Robbie's Contact

Dateline: 04/03/98

My friends have been wondering where I've been for the past couple of weeks. Blame it on Robbie Robertson.

Ever since Robertson's new album Contact From the Underworld of Redboy was released, I've been scouring the city in search of magazines featuring one of my all-time favorite male vocalists. I've been glued to the tv screen with the VCR on standby to record any show he might appear on. I've been surfing the Internet in hopes of finding up-to-date information about this musical master and legend.

Contact takes the listener to another time and place. Robertson expertly mixes traditional Native American chants (listen to the Peyote singers on "Peyote Healers" and the women throat singers on "Rattlebone") with modern hip-hip and pop. The very high-tech sound is thanks to mixer Howie B. who creates a good balance -- nothing gets lost in the mix, and it's not a tug-of-war between musical styles.

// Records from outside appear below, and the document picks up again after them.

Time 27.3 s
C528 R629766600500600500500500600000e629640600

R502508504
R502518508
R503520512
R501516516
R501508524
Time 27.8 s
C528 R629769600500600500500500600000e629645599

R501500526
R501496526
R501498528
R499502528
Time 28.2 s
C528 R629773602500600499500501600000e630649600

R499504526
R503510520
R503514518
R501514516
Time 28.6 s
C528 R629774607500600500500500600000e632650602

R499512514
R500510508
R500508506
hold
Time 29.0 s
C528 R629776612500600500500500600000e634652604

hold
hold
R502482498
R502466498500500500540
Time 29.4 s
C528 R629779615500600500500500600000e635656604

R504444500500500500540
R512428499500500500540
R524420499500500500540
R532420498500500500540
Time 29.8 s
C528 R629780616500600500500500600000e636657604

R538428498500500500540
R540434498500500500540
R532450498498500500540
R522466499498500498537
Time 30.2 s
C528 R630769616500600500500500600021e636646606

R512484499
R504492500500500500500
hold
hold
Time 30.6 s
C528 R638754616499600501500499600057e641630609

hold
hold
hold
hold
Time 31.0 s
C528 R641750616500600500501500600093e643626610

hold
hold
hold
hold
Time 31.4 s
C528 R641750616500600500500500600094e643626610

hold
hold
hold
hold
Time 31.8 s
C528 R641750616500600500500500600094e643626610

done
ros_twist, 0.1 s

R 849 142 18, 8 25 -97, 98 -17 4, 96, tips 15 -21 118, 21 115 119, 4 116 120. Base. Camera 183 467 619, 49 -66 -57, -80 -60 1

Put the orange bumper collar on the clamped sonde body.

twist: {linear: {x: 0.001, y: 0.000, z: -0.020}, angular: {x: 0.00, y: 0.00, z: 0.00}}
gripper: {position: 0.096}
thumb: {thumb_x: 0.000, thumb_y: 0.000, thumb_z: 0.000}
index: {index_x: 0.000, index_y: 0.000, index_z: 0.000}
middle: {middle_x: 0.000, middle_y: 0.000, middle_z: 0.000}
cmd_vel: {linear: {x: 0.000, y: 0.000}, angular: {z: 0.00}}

This is not the first time Robertson has explored his Native roots on record. His previous album, Music from the Native Americans was the sountrack to a PBS documentary. However, Contact is a much more personal album. Even its title recalls an aspect of Robertson's life -- 'redboy' was an insult hurled at him when he was a boy. Now he wears his 'redness" as a badge of honor, and rightfully so. Born to a Mohawk mother and a Jewish father, Robertson was raised on the Six Nations reserve in Ontario, and he looks back on that time as his musically formative years even though he carved his niche in the rock world in The Band, best known for helping turn Bob Dylan electric.

Perhaps the most haunting song on Contact is "Sacrifice," featuring a spoken word contribution from wrongfully imprisoned Native Rights activist Leonard Peltier. His vocals were recorded by Robertson during a phone call from prison. I gurantee once you listen to this song and hear Peltier tell his story in his own words, you will never be able to get it out of your head.

Other contributors to Contact include the Six Nations Women Singers, and Walela, a trio composed of Rita Coolidge, her sister Pricilla Coolidge, and Pricilla's daughter Laura Satterfield. It's sure to be on my list of favorite releases of 1998.